After 28-d daily intravenous injection of each peptide, blood was collected for analysis, the indicators including ALT, AST, BUN and CRE of HNSS-treated mice showed no significant difference from WT mice (Fig. S5A), proving unchanged liver and kidney function [58]. Meanwhile, H&E staining images of major organs reflected no detectable histological change (Fig. S5B). These results ensured the preliminary safety of HNSS for long-term AD intervention after intravenous administration.

4. Conclusion

By leveraging the structural traits of HNG and SS31 peptides, a novel peptide, HNSS, was developed using a fusion strategy following the design principles of signal peptide-derived CPPs. This rational design generated the highly permeable peptide capable of BBB penetration and brain accumulation. HNSS peptide bears the combined efficacy to eliminate ROS, stimulate STAT3 phosphorylation, and interact with Aβ₄₂, thus efficiently relieving oxidative stress, reducing Aβ oligomerization/fibrillation and inhibiting Aβ interaction with neuron/microglia.
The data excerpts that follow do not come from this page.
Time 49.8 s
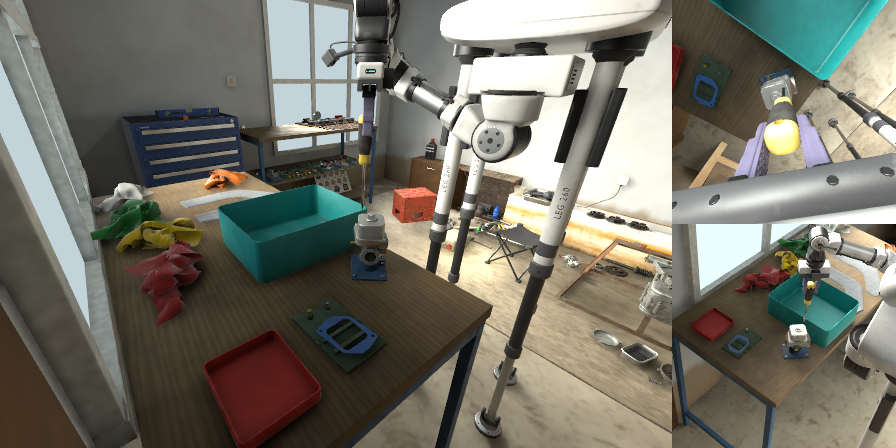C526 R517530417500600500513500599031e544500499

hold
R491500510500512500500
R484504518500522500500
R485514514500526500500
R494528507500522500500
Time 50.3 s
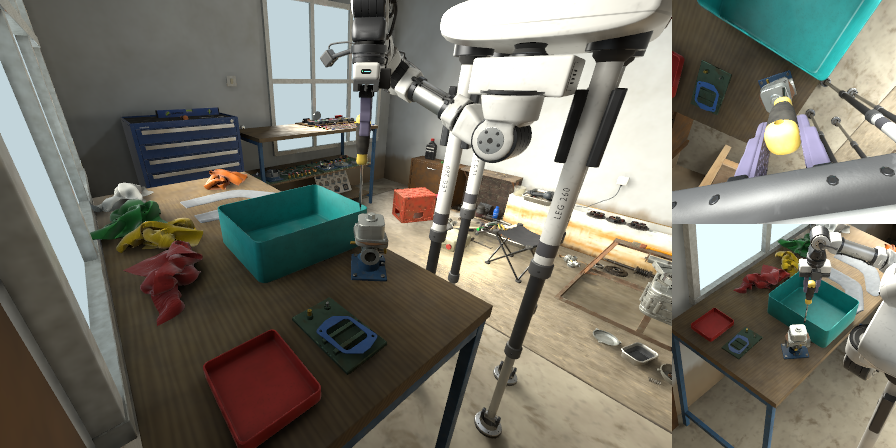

These effects ultimately translated to mitochondrial recovery, Aβ burden relief, neuron loss inhibition and memory improvement in 3× Tg-AD mice. Our study proved that rational hybridization of two therapeutic peptides could achieve overall bio-permeability optimization and efficacy integration via correcting the innate structure defects of parent peptides, which has reference significance for the development of peptide drugs.

Conflicts of interest

The authors declare no conflict of interest.